Wednesday, January 20, 2016

An Alcoholic Life


by Regina C.
Alcohol, booze, moonshine, liquid courage, in society these words usually bring to mind thoughts of a good time. They are often associated with bars, night clubs, parties, and fun nights with friends and strangers. On the surface it can seem like innocent fun, a couple of drinks after a day's work to unwind and relieve stress. For some people what starts as innocent fun can take a turn down a dark road.


Without realizing it, drinking to unwind after work can turn into drinking to celebrate a work success. Then you can start drinking to drown sorrows after a work defeat. Any emotion can be turned into an excuse to have a drink, or five. Life can turn into a blur of forgotten nights and hungover mornings.
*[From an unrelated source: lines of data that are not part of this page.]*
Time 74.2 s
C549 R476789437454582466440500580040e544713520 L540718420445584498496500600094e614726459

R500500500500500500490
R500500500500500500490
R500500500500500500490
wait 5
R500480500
This is what Pete Hamill's life became, after he was first introduced to the drink. Alcohol became a scapegoat for his problems. Instead of trying to fix relationships and solve problems he turned to drink.  He was cowardly. If he had problems with his father, he drank. If he disappointed his mother he drank. When he flunked out of school, he drank. Drinking became his buffer between the world and himself.
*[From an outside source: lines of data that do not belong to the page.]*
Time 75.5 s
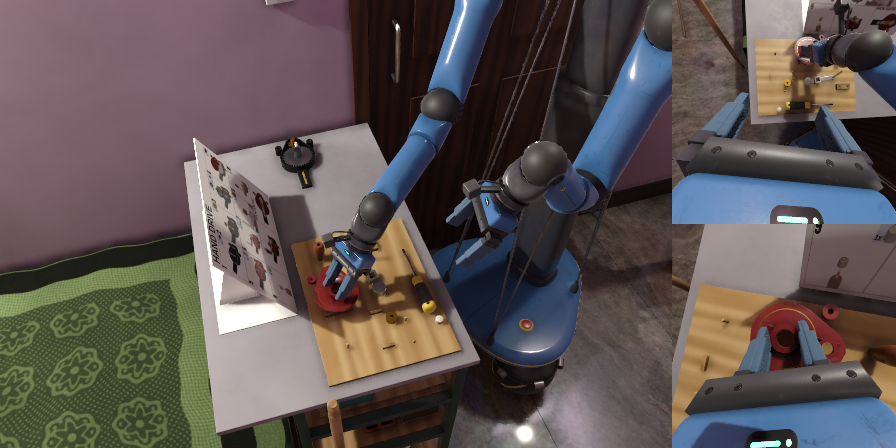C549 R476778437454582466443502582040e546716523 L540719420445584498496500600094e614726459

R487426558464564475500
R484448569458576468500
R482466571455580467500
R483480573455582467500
Drinking split his personality. He called the two halves of himself the Good Boy and the Bad Boy. He tried to be the Good Boy as often as he could, but more often found himself playing the role of the Bad Boy. His life soon became only these roles. He was never himself, only the Good or the Bad.
His life grew to have no meaning. His relationships were rocky, his health shot, his jobs constantly changing, and his sense of self gone, all because of drinking. The smartest decision he ever made in his life was to put down his glass.
He cut alcohol out of his life cold turkey,and he began to face his problems. Nothing was fixed right away, for drinking didn't cause his problems, it only hid them from him and made everything seem okay. But slowly but surely after he quit, he began to make his way slowly out of the rabbit hole he had tumbled down.
Reading this memoir taught me more things than I thought it would. It taught me that no matter what you can't run from your problems, and though you may start off on the wrong path you can find your way back to where you went astray.